Driving safely requires fast analysis and swift reflexes. Over the last few decades, automotive vehicles have become more sophisticated, embedding autonomous safety measures designed to aid drivers. Features such as automatic emergency braking and lane assist help drivers be more cautious on the road. In a similar fashion, researchers at Saarland University, led by Professor Matthias Nienhaus, have developed intelligent wheels for various types of vehicles that anticipate a user’s intent, helping with pushing, stability during cornering, and maneuverability under load.
Professor Nienhaus and the team at Saarland University developed smart wheels, which use electric motors inside the wheels as both power sources and sensors, eliminating the need for additional sensor equipment. Early versions required a sensor handle, but the latest iterations, being showcased at this year's Hannover Messe Fair, work intuitively with just a light touch, sensing slight changes in force to accelerate, brake, or steer as needed.
The technology interprets micro-variations in how a user pushes or pulls, allowing systems beyond automotive vehicles, such as hand trolleys, strollers, hospital beds, and wheelchairs, to move more smoothly and effortlessly. With the electric motors handling much of the acceleration and deceleration, moving heavy or awkward loads becomes significantly easier. In previous models, a sensor handle served as the primary user interface and control hub, but recent breakthroughs have enabled handle-free operation for vehicles up to 100 kilograms, making the setup more user-friendly and cost-effective. For heavier loads, the smart wheels can still be paired with the sensor handle for optimal control.
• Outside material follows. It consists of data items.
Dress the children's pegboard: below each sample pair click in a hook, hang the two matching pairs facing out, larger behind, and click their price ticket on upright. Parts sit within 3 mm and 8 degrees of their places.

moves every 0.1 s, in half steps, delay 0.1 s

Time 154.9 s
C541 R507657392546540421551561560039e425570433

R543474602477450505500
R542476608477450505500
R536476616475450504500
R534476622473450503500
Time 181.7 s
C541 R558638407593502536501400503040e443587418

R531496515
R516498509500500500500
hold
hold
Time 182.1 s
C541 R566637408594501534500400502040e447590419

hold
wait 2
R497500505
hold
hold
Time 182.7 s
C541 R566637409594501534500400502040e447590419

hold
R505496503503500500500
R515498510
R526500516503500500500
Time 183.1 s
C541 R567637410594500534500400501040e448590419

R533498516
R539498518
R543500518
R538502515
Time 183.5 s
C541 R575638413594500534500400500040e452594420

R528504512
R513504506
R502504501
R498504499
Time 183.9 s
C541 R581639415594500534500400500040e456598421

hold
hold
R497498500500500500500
The wheels’ motors generate measurement data that acts like sensory input. This reveals details about the wheel’s condition and the forces acting on it. By analyzing this data, the system can discern the user’s intended direction and adjust its assistance accordingly. The research team has developed algorithms and even filed patents to maximize the usefulness of this motor data while minimizing interference. Their work shows how motor signals can indicate force, position, and load distribution. This enables responsive and adaptive support.
Mathematical models and artificial intelligence are used to process motor data and command the appropriate level of assistance almost instantly. The microcontroller embedded in the system interprets the signals, delivering exact control over the wheels’ movement. All data transfer is handled via standard wiring, simplifying integration into existing vehicle designs. The team intends to partner with industry to bring this technology to commercial applications, enabling many types of wheeled vehicles to become more intuitive and supportive.